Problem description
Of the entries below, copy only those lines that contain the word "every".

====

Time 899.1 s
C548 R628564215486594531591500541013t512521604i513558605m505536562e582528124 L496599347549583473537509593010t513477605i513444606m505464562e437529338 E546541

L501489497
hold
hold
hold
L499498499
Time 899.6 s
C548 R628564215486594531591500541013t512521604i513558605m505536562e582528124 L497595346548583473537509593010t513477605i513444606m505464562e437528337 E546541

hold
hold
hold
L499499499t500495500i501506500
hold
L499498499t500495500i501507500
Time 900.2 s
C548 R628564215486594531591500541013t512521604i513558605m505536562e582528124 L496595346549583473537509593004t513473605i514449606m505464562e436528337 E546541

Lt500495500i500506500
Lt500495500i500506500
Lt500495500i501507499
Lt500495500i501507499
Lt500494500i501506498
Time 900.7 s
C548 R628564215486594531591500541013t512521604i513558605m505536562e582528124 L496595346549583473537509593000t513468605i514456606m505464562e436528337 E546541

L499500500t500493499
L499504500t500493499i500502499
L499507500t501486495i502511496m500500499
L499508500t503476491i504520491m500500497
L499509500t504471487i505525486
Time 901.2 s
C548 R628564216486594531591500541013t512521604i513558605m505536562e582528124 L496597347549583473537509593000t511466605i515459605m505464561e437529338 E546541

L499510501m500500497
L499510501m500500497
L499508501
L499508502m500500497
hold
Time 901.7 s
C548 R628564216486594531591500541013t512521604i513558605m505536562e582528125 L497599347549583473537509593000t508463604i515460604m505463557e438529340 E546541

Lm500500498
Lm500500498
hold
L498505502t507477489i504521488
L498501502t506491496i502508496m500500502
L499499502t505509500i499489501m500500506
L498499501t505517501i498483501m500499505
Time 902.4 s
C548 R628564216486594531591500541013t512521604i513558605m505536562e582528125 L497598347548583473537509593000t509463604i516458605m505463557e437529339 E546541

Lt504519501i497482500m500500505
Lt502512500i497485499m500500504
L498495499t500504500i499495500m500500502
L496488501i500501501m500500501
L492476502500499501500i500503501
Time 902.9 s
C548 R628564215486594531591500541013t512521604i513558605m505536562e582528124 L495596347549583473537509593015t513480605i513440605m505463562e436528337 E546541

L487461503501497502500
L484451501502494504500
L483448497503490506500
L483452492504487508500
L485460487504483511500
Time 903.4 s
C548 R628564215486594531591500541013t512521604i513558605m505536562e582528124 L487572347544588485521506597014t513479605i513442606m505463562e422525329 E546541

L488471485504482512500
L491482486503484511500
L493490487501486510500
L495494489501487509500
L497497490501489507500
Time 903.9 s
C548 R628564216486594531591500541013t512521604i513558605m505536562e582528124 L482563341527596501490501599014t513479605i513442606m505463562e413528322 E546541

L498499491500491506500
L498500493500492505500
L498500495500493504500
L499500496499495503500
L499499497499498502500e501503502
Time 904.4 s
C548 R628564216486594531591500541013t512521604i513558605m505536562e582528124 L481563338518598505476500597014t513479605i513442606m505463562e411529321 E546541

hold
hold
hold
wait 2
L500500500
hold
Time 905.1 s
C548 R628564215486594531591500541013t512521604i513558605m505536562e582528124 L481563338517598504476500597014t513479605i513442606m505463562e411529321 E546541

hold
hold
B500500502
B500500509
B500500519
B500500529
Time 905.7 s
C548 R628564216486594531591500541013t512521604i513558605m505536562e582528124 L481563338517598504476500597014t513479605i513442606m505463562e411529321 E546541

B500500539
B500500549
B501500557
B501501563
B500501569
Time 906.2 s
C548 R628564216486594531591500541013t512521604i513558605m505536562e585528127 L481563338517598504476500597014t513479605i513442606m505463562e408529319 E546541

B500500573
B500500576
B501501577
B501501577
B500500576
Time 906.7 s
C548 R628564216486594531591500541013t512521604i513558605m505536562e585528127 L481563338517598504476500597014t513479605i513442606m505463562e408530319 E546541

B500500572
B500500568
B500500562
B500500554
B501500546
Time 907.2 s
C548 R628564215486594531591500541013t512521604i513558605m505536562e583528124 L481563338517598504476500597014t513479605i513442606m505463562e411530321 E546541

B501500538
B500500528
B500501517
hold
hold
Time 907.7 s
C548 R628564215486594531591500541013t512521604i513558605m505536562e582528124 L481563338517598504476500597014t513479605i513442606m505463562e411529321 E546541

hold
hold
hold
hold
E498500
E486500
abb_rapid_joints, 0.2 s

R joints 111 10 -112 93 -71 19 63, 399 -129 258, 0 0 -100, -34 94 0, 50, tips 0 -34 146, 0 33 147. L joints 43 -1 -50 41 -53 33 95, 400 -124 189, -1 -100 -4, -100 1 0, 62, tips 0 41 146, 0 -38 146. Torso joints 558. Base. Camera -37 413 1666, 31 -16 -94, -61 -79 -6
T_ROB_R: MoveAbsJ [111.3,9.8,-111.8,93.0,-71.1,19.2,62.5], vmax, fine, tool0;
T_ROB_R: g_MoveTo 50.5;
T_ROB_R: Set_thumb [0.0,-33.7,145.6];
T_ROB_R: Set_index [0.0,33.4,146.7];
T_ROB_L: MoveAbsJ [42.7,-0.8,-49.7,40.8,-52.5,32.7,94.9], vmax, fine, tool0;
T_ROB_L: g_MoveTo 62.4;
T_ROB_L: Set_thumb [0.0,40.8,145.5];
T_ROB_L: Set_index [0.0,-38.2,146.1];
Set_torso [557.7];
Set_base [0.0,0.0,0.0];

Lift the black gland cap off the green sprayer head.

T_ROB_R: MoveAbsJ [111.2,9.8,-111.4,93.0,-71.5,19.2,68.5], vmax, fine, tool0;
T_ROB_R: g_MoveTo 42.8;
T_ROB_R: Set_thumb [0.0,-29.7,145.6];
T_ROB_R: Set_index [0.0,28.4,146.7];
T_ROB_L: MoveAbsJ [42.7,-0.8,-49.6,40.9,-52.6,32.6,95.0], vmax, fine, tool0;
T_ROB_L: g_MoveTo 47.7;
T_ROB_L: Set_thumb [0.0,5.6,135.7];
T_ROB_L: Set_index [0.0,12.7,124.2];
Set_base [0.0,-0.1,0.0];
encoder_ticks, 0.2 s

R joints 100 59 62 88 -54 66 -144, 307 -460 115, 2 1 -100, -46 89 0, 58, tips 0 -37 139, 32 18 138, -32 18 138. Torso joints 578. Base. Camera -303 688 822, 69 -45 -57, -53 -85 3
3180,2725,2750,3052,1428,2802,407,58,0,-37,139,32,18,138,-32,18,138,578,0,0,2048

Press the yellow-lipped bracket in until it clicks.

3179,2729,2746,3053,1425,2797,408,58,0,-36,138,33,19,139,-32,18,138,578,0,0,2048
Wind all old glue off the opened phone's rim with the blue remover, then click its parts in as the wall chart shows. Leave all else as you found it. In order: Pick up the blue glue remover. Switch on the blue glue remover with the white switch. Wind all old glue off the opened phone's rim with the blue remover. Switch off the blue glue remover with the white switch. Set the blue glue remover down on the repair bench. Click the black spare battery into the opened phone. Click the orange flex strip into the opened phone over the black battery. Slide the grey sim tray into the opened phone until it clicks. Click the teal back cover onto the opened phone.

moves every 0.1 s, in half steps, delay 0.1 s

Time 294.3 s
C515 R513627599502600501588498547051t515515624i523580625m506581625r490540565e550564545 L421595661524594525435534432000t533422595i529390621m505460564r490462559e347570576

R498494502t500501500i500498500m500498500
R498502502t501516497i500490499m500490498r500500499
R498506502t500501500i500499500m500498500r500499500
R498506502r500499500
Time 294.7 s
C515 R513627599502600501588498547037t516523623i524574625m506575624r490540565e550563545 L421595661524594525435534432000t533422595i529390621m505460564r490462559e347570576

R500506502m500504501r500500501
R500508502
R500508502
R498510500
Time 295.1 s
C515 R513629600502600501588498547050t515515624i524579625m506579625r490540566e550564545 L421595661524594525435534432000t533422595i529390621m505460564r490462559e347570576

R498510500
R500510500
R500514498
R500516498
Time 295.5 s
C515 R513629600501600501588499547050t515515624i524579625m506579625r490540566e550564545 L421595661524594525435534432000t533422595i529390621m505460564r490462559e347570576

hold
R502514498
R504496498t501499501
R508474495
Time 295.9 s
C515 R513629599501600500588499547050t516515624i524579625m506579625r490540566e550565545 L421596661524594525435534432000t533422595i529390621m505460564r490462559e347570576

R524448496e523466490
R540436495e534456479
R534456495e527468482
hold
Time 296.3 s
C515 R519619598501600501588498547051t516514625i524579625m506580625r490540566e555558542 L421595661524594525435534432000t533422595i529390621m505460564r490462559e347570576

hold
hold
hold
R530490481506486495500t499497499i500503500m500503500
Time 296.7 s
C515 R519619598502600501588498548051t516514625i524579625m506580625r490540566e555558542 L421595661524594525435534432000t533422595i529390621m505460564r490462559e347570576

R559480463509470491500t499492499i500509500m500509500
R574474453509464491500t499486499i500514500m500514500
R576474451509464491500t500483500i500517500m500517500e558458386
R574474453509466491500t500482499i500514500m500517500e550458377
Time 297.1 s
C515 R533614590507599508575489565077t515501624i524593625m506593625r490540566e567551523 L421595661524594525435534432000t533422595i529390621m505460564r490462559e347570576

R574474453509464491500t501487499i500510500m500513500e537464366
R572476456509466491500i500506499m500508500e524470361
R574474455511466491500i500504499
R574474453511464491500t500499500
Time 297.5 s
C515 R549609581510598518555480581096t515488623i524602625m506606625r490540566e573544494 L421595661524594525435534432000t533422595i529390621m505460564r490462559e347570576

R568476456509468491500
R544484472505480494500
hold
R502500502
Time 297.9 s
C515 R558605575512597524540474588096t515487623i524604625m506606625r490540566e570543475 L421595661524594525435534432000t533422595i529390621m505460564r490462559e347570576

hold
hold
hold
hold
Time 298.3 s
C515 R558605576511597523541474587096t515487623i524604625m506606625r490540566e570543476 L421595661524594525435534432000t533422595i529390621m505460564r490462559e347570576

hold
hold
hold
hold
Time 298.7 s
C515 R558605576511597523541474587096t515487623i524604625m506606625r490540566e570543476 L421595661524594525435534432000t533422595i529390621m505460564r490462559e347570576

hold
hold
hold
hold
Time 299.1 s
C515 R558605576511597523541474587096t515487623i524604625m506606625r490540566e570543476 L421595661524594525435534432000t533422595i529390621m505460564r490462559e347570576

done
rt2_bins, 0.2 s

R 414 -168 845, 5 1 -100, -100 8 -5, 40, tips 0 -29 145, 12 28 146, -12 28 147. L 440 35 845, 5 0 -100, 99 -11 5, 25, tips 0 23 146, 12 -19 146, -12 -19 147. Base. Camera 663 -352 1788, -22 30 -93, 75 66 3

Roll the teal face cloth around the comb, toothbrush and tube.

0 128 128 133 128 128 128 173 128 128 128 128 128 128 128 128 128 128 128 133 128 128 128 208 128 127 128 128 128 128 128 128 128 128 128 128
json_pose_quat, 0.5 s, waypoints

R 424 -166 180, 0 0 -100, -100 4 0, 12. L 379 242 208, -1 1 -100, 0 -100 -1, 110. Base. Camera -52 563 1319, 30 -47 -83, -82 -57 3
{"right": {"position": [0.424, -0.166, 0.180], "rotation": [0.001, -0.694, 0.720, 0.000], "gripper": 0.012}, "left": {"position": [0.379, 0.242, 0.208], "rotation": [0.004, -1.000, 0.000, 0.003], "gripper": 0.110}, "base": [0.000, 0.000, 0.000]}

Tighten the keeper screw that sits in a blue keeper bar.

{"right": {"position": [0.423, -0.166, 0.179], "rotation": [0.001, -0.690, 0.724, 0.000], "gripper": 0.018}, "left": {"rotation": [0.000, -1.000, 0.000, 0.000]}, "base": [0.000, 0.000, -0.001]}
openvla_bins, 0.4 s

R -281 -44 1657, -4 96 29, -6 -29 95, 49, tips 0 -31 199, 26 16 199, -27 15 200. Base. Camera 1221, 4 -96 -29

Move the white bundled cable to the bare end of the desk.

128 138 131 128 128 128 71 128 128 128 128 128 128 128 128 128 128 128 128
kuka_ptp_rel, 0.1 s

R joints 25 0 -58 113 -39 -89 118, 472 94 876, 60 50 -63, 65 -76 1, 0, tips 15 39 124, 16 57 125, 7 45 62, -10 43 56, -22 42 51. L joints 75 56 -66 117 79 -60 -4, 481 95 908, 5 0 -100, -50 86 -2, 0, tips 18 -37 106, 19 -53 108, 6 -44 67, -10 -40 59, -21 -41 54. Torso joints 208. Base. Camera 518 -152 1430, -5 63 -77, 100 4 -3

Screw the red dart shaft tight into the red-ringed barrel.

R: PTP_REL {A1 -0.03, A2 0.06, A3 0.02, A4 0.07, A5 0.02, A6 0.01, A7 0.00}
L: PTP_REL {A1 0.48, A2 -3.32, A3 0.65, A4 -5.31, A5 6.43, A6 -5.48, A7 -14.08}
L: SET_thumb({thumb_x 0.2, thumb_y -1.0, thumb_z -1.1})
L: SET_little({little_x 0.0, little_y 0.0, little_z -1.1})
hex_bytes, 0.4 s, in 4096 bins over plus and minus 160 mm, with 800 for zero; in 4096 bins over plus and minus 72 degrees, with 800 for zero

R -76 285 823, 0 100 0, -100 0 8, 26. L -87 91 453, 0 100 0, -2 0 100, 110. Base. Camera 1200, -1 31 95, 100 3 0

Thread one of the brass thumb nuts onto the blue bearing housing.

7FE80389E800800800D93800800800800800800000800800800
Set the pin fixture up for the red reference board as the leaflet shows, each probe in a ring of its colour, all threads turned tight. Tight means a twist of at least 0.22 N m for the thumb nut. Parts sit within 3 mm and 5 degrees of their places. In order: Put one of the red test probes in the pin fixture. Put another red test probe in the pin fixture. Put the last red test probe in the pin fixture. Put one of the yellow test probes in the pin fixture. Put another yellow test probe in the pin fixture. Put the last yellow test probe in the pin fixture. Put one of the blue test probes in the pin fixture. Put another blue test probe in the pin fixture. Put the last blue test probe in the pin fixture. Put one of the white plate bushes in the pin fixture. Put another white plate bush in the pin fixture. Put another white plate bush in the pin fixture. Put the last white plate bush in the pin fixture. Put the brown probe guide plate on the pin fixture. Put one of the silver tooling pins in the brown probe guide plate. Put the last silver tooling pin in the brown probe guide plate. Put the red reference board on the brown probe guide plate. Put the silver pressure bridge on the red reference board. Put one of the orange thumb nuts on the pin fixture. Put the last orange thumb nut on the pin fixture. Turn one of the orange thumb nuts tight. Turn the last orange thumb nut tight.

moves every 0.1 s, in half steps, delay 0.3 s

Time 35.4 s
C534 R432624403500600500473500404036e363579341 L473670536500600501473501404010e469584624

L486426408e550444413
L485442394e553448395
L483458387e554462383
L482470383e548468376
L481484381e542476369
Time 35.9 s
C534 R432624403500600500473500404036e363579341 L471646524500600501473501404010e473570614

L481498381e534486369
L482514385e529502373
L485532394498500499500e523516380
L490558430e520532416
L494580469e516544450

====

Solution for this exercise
moves every 0.1 s, in half steps, delay 0.1 s
moves every 0.1 s, in half steps, delay 0.3 s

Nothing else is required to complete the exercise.